Nova will be $99, or $79 if you own Coda. When you buy it, you own it. Plus, your purchase includes one year of new features and fixes, released the moment they’re ready. After that, you can get another year of updates at any point — even much later — for $49/year. That’s it!
Shipping next week. This seems most similar to the Sketch business model. It won’t be coming to the Mac App Store due to sandboxing issues.
Previously:
- Mac App Store Sandboxing, IAP Trials, Multiplatform Services
- Agenda’s Feature Unlocking Business Model
- New Sketch 4.0 Licensing Model
- Coda 2.5 Not Sandboxable, Leaves Mac App Store
Update (2020-09-18): Panic (tweet):
Can a native Mac code editor really be that much better?
Find out.
In a sense, this is how good things are supposed to work. My favourite records are, on a per-listen basis, the least-expensive albums I’ve bought; I would have a different relationship with them if I had to pay for every listen. But software is not like that. It needs constant work, and it can be difficult to patch bugs in free updates while trying to build a worthy major new version. That is especially true for a company as fastidious as Panic. And, since the App Store and Apple’s software, more generally, have eschewed the very concept of paid updates, we’re now stuck with subscriptions as a way to finance ongoing work.
[…]
As version numbers become increasingly irrelevant in an era of ongoing patches, bug fixes, and feature updates, this pricing model seems like a fair compromise for users and for Panic.

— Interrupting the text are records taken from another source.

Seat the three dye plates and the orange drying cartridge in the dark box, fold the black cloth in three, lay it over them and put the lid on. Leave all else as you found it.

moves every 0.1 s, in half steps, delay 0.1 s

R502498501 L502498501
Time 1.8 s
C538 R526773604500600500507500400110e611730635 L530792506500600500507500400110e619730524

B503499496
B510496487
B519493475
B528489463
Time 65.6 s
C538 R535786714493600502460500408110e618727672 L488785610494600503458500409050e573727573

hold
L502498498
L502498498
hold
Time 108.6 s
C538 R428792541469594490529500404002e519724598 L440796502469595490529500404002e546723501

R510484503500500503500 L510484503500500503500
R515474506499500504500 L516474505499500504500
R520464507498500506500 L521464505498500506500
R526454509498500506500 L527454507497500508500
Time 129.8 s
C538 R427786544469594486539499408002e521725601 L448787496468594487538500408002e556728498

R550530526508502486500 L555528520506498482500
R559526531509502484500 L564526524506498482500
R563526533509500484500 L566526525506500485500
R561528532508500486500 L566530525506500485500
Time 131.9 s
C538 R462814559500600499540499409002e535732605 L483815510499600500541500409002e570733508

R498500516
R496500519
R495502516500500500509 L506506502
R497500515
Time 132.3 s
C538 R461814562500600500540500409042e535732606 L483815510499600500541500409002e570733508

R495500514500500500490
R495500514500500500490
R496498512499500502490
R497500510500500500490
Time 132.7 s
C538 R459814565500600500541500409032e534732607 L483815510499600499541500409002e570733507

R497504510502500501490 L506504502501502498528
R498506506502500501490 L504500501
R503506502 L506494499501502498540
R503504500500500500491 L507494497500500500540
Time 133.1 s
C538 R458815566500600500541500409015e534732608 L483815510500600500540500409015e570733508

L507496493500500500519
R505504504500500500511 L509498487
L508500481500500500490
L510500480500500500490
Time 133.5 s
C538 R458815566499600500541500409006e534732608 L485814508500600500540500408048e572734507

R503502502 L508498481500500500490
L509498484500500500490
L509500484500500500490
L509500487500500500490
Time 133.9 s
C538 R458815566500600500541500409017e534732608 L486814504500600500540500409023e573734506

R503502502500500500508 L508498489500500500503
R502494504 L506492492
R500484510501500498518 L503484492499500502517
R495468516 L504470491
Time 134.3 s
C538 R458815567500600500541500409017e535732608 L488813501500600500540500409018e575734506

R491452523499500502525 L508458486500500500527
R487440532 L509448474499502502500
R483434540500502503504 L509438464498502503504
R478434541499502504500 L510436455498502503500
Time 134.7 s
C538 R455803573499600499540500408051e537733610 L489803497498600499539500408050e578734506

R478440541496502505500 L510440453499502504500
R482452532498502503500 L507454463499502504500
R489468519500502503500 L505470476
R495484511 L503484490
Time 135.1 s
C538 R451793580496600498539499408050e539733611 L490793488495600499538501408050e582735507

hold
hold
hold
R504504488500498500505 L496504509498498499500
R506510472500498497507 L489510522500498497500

Update (2020-09-22): Panic:
Here’s a little editor story for fun. During beta we found some bugs in Apple’s text layout engine that we just could not fix. Our solution? Writing our own text layout manager… from scratch. Not only did this fix the bugs, but it also boosted our editor’s performance. We’re not messing around!
See also: Hacker News.
Update (2020-09-28): John Gruber:
The big difference between Nova and Sketch’s ongoing renewal pricing and pure subscriptions is that if you choose to stop paying, the version of the app you already have will keep working until it becomes technically obsolete. (Also noteworthy: this user-friendly, developer-sustaining pricing is not possible on the Mac App Store, and thus neither Nova nor Sketch are on the Mac App Store.)
We’ve been using [this upgrade model] for 20 years and we’re still here.